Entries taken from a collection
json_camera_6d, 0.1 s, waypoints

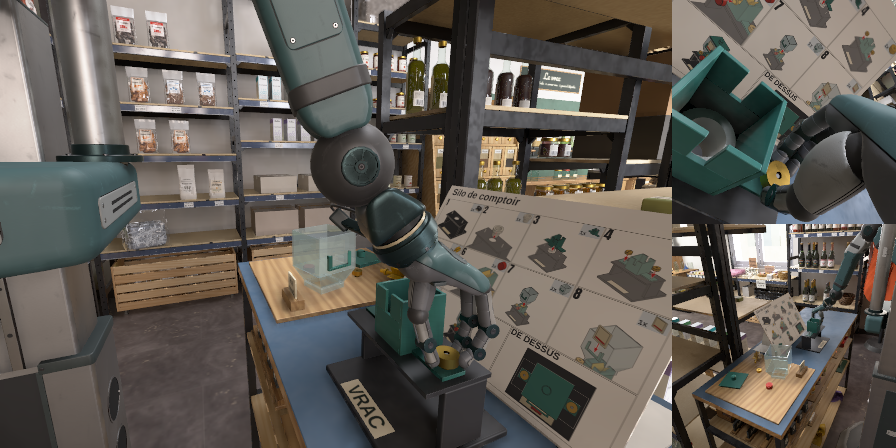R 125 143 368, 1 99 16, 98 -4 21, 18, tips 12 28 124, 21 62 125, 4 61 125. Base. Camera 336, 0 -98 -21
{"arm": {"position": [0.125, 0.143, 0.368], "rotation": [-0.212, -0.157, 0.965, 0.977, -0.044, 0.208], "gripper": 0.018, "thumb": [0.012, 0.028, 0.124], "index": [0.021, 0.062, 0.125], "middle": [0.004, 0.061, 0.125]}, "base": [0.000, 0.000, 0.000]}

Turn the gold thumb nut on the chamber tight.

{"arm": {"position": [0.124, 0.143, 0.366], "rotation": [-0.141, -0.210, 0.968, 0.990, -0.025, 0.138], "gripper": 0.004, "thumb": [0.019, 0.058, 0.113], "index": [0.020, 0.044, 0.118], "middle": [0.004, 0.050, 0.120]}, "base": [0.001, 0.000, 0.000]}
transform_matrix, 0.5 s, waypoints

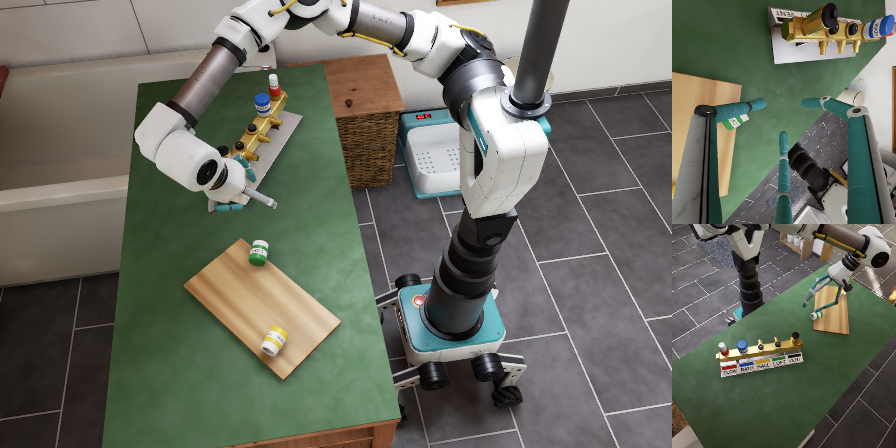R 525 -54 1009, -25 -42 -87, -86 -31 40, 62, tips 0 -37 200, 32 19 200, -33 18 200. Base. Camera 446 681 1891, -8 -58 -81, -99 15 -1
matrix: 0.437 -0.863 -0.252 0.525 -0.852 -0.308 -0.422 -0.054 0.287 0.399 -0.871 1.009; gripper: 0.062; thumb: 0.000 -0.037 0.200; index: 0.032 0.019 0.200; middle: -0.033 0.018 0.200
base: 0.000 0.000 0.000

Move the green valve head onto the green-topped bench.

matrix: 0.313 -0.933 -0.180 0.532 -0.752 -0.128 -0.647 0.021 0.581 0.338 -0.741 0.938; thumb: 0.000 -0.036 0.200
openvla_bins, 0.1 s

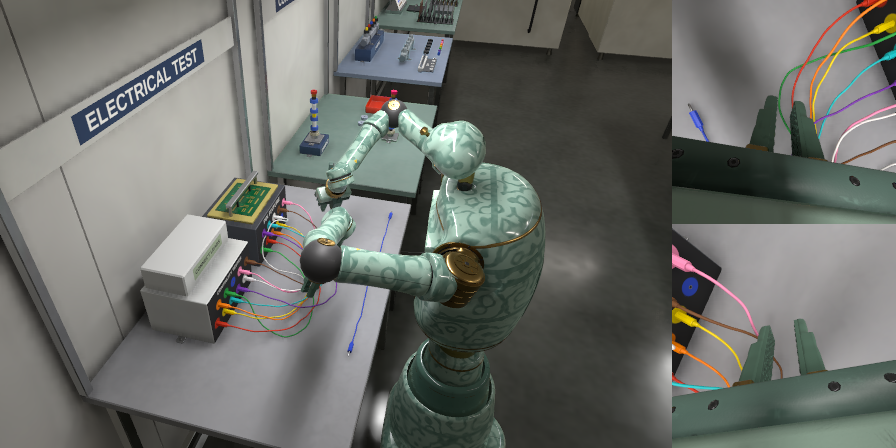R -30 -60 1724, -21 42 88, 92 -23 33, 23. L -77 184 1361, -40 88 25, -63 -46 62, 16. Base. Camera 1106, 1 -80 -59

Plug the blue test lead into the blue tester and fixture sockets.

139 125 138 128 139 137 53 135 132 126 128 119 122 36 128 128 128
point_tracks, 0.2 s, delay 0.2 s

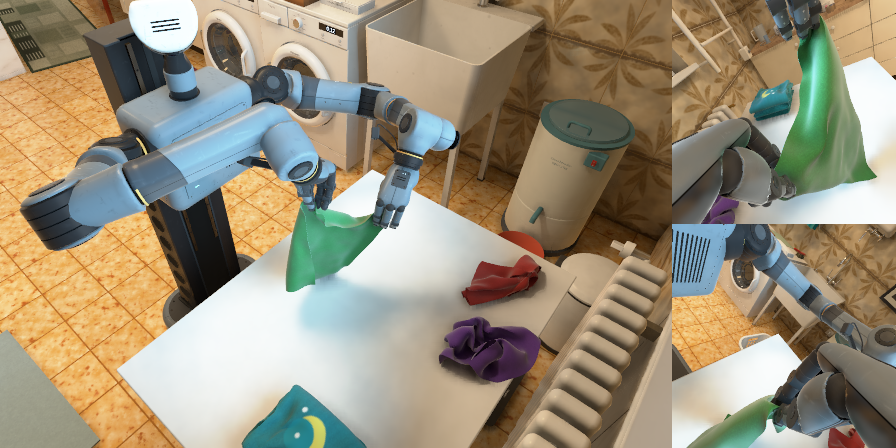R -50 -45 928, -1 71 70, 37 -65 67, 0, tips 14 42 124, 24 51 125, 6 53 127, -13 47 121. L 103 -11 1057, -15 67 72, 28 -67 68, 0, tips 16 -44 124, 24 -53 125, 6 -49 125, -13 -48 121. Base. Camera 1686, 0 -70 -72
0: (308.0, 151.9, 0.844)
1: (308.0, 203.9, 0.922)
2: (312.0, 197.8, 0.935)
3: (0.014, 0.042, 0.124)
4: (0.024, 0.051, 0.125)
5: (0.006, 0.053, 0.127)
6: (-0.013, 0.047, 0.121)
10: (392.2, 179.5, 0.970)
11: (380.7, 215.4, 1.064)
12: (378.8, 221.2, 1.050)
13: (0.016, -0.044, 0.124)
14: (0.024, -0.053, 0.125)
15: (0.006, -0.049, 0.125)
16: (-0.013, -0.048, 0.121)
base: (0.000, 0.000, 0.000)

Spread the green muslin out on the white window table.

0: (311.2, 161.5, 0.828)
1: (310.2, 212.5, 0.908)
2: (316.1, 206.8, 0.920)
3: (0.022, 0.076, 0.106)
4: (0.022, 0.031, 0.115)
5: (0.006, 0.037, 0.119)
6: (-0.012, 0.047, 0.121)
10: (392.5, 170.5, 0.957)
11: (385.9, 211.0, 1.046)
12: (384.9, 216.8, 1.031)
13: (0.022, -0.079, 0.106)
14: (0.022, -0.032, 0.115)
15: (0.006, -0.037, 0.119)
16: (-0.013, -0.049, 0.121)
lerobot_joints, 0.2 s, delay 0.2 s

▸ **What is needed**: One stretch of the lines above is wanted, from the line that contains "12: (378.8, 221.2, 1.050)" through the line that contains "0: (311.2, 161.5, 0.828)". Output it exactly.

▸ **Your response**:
12: (378.8, 221.2, 1.050)
13: (0.016, -0.044, 0.124)
14: (0.024, -0.053, 0.125)
15: (0.006, -0.049, 0.125)
16: (-0.013, -0.048, 0.121)
base: (0.000, 0.000, 0.000)

Spread the green muslin out on the white window table.

0: (311.2, 161.5, 0.828)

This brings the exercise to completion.